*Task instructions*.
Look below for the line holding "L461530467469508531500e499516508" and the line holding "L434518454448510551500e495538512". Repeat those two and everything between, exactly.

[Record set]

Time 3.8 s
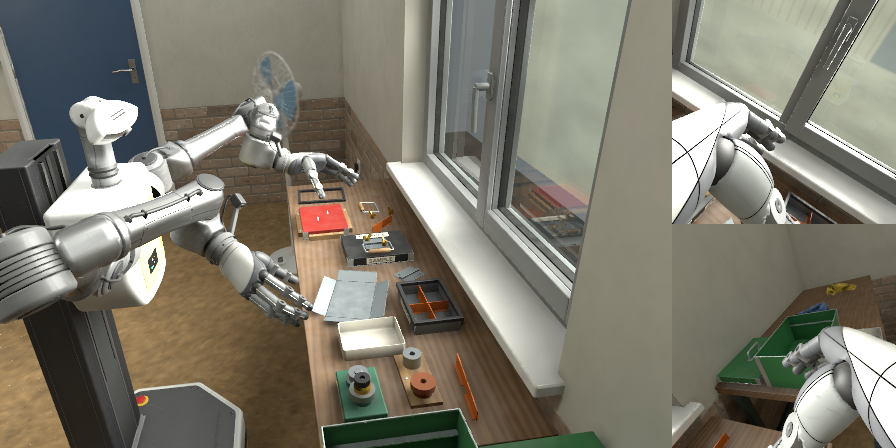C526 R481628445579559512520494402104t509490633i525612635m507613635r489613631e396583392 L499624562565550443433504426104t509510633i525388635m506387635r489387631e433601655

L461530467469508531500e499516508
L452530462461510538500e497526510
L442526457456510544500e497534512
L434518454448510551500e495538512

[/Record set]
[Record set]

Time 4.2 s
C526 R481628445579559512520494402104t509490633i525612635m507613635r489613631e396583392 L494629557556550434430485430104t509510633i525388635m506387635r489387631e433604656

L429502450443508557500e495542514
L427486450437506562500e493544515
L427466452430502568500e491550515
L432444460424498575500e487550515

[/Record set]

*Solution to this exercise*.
L461530467469508531500e499516508
L452530462461510538500e497526510
L442526457456510544500e497534512
L434518454448510551500e495538512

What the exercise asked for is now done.